After the Fall, being a true doer of the Word was a Sisyphean task. God’s people heard the Word of God, and many tried to obey it, but they were unable because sooner or later, their heart would falter, their foot would slip. Because of this, St. Paul speaks of the Law as a cause for death: “I found that the very commandment that was intended to bring life actually brought death.” And yet James speaks of the “perfect Law of Liberty”. Well, is the Law Sisyphean or is it our path to Shalom? "For God has done what the law, weakened by the flesh, could not do. By sending his own Son in the likeness of sinful flesh and for sin,[c] he condemned sin in the flesh, in order that the righteous requirement of the law might be fulfilled in us.” Meaning, because of the Death and Resurrection of Jesus Christ, we now have the Spirit which will enable us to keep God’s Law, to make us true doers of the Word!
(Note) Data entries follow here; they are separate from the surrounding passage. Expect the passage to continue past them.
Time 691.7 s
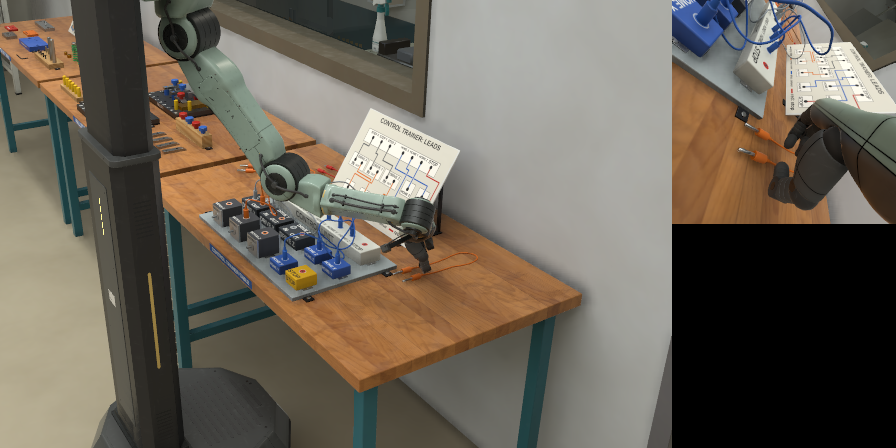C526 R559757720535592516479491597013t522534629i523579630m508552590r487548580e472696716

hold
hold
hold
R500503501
The commands of God, which before were a Sisyphean bondage, are now the path to Liberty and Shalom. So James says with the confidence of the New Covenant: “Be ye doers of the Word, and not hearers only.”

 

And this should give us great hope. God’s plan is to bring all things back to shalom. He tells us to ask Him for this. Listen to our Collect to hear what I’m talking about. Today the Church asks God, “Grant that we may think (or hear) those things that are Good, and by thy merciful guiding may perform (or do) the same.”

 

We have been given a clear command. We must act on what we know. We must repent of what God shows us. We must do what we hear Him say in His Word. We should strive to fulfill this command with all our heart, mind, and strength. But we have also been given the promise of the Gospel, that Jesus Christ is working in us to fulfill all righteousness. And so I leave you with a blessing, May God make clear to you His Law, and whisper in your ear what expects from you, and may He work mightily in your heart and cause you to walk in His ways, that His kingdom and Shalom might flourish in you, and in your homes, and in this blessed Earth, in the name of the Father, and of the Son, and of the Holy Ghost. Amen.